Siksa batin Saskia itu berdampak pada selera makannya. Saskia menjadi tidak bernafsu makan.

"Apa kamu sedang hamil? Selamat kalau begitu," kata Felice, tampak gembira karena kalau Saskia hamil anak Alvaro, maka Saskia tak akan menarik perhatian Jordan lagi.

"Tidak, aku hanya sedang diet. Sungguh," ucap Saskia serius.

Acara berjalan lancar dan sukses. Semua tamu berpesta dengan gembira. Makanan berlimpah ruah dan semuanya enak.

Selesai pesta, Saskia langsung masuk ke kamarnya untuk beristirahat sedangkan Alvaro masih mengobrol bersama Kakek Orlando dan Hendra di lantai bawah.
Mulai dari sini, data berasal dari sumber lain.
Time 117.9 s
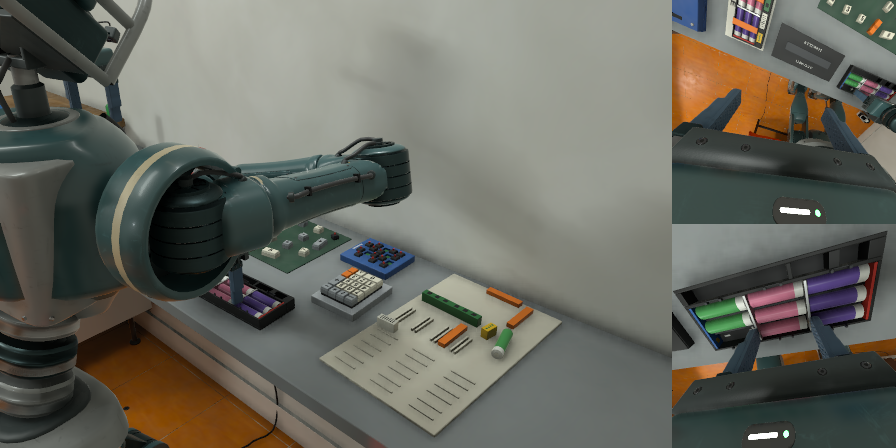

Saskia melepas gaun pengantinnya lalu menatap pantulan dirinya di depan cermin besar setinggi tubuh manusia di hadapannya.

Warna biru keunguan bercampur kuning menyebar di tubuhnya seperti penyakit kulit. Paling banyak di bagian dada.

Saskia mendesah, lalu mengenakan daster longgar. Setelah membersihkan badan dia naik ke atas ranjangnya. Malam ini pasti Alvaro akan menerkamnya setelah libur dua hari. Entah eksperimen apa lagi yang akan dilakukan pria itu kepadanya.